I've had a love/hate relationship with China's Zhongpin (NASDAQ:HOGS) for some time now. I love emerging market food stories, and I believe ongoing consolidation in meat processing in China plays into this company's hands. What I don't love, though, is the company's ongoing capacity additions in an arguably already over-built market, to say nothing of the company's emphasis on selling through company-owned stores.
With Tuesday's developments, though, this story may be close to its final squeal.
An Appealing Bid …Maybe
Shortly after the open on Tuesday, Zhongpin announced that it had received a letter from the company chairman Xianfu Zhu offering to take the company private for $13.50 per share in cash. At the time of the letter, Mr. Zhu already owned more than 17% of the company's shares.

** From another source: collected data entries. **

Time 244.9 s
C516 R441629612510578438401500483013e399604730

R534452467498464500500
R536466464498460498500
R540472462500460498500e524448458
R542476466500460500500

At this point, it's not clear if this bid is a viable offer. As Mr. Zhu's own letter acknowledges, he does not currently have the capital to execute the proposed transaction. While Mr. Zhu intends to to raise the funds, this seems like more of an idea than a firm offer at this point. What's more, he will need over $400 million to complete this deal and that could be challenging in an environment where Chinese banks have reportedly been cutting back on lending for "speculative" purposes. As Zhongpin stock is currently trading below $12, it's clear that the market has its doubts as to whether this deal will actually happen.
A Largely Fair Price
Should the deal go through as contemplated, Zhongpin shareholders are getting what looks like a fair price to me. Zhongpin recently seriously disappointed the Street with significant downward revisions to sales and margin expectations (relative to prior sell-side expectations), but the long-term prospects for this business still look attractive.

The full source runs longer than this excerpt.